On the big three cable networks alone, Fox News Channel, CNN and MSNBC, the debate added another 26.2 million viewers. All marked increases from 2012. FNC led the trio with 11.4 million viewers, while CNN closely following with 9.9 million and MSNBC rounded out at 4.9 million. (Fox Business Network added 673,000 viewers, while CNBC pulled 520,00.)
The first presidential debate of 2012, between President Barack Obama and Mitt Romney, grossed 67.2 million viewers across a multitude of networks.
Overnight ratings among Nielsen’s metered markets have the Big Four networks pulling a total 31.2 rating among households. (The 2016 Super Bowl, which is the only real comparison for the year, pulled an early 49 rating for CBS and ultimately brought in more than 100 million viewers.) As overnight ratings go, that’s also more than double last week’s Sunday Night Football score. It nabbed a 13.7 rating, which ultimately translated to 22.8 million viewers. Ahead of tallies from the main trio of cable news networks and the multitude of broadcasters carrying the commercial-free stream, this puts the debate on track to smash that 2012 total and very likely approach an all-time high.
Prognosticators, politicos and pundits spent much of the last week guessing how many would watch the Clinton-Trump debate. But the event stood to break a record even if it fell short of the Super Bowl size numbers that had been floated around.
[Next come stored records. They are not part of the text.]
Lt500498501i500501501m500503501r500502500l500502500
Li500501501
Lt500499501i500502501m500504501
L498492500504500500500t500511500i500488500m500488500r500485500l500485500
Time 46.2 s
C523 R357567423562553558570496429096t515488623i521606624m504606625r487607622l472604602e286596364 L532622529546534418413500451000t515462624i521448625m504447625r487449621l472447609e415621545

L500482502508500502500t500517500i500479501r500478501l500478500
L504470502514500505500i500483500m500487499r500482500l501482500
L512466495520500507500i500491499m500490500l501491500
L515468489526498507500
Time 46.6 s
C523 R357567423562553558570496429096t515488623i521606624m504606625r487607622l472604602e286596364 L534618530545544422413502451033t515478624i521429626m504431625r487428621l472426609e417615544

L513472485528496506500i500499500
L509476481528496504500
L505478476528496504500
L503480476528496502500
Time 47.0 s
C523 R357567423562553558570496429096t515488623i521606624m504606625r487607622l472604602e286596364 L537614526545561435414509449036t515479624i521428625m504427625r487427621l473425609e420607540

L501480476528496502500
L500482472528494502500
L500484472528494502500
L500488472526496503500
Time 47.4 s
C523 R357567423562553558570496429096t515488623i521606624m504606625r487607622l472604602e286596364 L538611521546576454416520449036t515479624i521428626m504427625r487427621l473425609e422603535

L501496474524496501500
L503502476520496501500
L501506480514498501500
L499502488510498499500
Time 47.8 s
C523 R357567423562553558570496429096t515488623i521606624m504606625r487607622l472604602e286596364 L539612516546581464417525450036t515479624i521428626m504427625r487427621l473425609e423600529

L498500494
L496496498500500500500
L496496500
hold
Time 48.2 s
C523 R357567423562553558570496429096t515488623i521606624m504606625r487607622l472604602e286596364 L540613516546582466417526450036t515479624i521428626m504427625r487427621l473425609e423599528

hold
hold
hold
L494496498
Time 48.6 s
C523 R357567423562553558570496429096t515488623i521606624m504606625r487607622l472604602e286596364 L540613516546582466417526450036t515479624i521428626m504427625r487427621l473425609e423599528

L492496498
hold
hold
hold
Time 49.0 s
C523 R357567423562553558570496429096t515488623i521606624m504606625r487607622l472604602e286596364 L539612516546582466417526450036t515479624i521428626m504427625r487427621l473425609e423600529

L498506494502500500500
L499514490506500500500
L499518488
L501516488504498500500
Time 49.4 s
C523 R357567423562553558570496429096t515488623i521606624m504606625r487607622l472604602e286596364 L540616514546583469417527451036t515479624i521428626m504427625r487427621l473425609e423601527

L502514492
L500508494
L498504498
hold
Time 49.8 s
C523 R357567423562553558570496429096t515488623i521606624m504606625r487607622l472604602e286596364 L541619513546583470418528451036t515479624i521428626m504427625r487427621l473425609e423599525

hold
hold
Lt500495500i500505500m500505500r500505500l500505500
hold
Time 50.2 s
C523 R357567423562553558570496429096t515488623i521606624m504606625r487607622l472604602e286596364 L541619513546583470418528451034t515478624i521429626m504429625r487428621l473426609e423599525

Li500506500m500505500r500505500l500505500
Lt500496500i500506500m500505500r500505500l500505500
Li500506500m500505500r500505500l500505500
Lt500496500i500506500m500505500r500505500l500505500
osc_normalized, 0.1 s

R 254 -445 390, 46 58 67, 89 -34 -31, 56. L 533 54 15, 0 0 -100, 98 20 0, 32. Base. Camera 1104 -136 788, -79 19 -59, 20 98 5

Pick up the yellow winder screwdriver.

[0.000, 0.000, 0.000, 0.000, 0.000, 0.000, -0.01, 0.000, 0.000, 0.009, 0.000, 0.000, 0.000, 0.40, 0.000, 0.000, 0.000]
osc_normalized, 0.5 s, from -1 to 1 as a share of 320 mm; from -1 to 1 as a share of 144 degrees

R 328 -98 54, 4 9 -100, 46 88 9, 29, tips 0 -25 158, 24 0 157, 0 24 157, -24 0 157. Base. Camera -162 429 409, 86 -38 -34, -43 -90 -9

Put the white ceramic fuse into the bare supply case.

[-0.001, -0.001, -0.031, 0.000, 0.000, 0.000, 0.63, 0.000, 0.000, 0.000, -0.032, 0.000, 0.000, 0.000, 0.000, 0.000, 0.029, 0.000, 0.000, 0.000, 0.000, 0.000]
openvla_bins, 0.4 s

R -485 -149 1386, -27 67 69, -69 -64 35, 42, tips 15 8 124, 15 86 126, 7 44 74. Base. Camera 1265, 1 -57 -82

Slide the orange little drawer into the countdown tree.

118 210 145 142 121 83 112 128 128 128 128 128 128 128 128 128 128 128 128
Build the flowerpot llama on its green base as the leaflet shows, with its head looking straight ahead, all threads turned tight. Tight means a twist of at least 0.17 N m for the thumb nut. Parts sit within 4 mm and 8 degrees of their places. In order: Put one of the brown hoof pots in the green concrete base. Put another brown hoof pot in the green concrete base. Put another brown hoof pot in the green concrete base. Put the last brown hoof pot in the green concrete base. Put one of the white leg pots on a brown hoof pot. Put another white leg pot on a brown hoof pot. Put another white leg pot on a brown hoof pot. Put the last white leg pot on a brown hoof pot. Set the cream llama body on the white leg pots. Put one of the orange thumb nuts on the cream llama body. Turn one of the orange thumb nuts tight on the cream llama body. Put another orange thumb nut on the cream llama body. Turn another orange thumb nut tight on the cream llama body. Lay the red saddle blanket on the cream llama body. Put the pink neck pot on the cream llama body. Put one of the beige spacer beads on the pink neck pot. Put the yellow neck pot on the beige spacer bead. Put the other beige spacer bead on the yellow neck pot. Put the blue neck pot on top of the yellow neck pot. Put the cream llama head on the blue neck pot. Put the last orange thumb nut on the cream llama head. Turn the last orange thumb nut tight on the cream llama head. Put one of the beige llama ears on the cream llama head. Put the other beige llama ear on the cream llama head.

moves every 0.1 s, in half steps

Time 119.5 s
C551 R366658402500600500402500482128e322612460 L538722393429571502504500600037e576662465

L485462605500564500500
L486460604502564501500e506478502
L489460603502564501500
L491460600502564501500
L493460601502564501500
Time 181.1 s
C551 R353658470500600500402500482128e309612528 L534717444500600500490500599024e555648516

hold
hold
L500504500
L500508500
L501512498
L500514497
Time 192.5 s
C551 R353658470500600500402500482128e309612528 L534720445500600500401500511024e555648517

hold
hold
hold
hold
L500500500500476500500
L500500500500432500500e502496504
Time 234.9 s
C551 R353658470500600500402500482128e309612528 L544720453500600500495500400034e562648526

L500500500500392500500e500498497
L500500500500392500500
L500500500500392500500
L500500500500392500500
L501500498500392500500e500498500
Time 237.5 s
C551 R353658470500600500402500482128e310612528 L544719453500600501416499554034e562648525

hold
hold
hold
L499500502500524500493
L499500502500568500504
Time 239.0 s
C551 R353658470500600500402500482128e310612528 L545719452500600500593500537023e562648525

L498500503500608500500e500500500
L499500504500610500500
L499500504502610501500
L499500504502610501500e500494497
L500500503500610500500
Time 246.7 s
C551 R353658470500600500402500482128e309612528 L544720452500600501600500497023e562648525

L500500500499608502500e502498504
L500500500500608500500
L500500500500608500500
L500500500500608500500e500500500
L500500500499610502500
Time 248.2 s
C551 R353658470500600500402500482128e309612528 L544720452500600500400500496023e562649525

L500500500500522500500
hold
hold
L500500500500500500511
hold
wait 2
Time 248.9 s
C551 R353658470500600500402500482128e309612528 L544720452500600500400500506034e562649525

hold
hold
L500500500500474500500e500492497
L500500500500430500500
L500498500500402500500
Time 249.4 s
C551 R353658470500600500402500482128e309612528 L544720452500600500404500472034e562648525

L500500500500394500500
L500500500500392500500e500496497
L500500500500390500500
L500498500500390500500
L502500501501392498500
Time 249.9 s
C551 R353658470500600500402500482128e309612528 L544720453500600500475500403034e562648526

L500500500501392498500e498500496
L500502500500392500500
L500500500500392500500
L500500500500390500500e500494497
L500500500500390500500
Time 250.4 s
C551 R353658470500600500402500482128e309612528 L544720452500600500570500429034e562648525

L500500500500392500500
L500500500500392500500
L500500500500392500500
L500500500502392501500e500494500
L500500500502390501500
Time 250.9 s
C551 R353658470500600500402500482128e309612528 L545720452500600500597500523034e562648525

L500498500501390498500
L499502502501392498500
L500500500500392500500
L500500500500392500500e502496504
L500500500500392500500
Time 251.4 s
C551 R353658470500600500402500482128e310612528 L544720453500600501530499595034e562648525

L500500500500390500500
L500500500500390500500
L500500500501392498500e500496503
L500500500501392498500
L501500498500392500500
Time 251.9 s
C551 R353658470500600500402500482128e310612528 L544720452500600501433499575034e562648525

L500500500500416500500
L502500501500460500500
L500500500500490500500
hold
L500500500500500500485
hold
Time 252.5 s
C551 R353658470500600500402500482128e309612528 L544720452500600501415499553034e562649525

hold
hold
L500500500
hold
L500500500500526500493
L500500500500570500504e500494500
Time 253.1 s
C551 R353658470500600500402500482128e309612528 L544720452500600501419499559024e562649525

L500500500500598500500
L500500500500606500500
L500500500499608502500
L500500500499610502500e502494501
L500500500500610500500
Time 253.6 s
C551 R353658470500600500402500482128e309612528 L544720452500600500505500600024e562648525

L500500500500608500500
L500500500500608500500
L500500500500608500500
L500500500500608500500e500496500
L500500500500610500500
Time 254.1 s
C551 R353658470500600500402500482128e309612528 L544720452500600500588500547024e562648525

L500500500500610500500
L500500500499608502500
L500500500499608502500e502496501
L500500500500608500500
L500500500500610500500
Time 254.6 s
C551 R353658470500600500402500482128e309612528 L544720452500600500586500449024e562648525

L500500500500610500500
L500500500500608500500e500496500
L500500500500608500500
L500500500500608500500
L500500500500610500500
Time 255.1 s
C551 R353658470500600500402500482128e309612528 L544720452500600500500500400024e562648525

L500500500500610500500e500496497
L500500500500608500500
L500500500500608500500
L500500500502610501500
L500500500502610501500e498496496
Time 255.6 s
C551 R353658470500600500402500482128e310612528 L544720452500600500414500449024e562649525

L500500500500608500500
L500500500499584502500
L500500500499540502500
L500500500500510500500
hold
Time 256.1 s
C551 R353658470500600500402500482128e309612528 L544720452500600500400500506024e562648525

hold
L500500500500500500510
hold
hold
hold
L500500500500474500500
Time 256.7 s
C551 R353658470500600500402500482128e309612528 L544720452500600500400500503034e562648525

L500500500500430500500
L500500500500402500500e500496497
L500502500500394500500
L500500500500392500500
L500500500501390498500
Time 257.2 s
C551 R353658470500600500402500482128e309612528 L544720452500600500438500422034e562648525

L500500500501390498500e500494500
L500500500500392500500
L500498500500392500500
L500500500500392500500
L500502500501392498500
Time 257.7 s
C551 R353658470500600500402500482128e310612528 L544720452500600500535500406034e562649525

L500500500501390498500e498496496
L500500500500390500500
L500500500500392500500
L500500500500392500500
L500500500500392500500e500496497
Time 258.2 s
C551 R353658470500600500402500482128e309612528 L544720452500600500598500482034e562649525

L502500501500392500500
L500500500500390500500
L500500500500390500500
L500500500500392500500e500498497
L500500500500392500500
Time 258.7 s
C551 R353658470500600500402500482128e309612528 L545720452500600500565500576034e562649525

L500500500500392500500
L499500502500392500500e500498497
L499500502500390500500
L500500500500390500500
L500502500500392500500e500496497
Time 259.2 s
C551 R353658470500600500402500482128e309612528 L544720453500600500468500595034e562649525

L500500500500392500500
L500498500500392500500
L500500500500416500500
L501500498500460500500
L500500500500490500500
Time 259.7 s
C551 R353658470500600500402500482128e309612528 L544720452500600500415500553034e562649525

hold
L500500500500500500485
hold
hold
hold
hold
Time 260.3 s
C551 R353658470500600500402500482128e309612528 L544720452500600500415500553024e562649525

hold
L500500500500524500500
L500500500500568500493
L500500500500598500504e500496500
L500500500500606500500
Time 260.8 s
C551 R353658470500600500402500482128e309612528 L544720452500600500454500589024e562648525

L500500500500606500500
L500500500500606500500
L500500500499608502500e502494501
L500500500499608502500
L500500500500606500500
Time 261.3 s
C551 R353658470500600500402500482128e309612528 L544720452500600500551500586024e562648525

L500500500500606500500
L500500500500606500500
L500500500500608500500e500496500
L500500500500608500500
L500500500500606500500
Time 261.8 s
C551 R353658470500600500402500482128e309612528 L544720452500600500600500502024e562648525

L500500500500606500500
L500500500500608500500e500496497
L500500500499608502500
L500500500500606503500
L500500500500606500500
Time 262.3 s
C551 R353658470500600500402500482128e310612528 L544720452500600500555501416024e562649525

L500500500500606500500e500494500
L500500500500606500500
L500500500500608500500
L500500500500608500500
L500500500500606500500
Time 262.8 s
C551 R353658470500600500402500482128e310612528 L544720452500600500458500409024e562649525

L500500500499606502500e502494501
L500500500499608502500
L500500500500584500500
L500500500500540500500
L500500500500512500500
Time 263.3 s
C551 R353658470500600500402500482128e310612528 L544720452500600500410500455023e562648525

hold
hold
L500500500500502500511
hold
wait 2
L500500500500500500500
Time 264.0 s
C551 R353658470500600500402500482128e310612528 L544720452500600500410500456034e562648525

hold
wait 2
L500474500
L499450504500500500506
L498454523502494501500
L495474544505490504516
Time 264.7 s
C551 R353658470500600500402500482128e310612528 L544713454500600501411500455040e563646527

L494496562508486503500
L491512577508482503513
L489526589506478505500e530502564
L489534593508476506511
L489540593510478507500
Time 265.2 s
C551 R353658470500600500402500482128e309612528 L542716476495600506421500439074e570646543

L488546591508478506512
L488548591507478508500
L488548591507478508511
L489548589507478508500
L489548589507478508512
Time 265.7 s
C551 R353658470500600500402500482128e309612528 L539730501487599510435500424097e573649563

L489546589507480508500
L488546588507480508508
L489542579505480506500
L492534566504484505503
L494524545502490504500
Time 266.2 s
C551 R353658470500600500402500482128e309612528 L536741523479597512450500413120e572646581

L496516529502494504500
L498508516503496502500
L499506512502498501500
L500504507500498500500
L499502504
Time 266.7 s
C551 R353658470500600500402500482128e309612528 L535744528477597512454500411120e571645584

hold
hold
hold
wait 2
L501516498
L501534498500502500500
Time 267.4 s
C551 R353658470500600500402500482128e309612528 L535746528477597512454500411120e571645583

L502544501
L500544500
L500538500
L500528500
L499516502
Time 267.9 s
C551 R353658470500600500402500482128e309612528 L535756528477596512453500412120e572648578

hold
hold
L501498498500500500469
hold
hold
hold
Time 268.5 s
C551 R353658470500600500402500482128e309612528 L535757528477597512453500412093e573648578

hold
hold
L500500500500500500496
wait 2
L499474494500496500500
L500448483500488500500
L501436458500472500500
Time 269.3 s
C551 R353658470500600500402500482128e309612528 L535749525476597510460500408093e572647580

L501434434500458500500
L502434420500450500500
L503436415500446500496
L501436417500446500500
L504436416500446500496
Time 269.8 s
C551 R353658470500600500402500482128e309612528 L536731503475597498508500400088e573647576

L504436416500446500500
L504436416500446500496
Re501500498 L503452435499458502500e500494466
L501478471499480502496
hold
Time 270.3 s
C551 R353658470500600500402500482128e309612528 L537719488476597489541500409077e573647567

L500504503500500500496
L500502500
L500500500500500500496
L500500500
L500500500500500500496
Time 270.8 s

Digital audiences will likely account for a significant sum of viewers once all is said and done. A plethora of outlets streamed the event for free — PBS, YouTube, Twitter and Facebook among them.
In non-debate ratings, the increased focus on Monday night was good news for entertainment programming at 8 p.m. Though steady episodes of The Voice and The Big Bang Theory topped the hour with a respective 3.3 and 3.5 rating among adults 18-49, both steady with last week’s premieres, it was Dancing With the Stars that got a boost. The ABC show was improved 20 percent to a 1.8 rating among adults 18-49. Both Gotham (1.2 adults) on Fox and Kevin Can Wait (2.7 adults) on CBS were also steady with last week.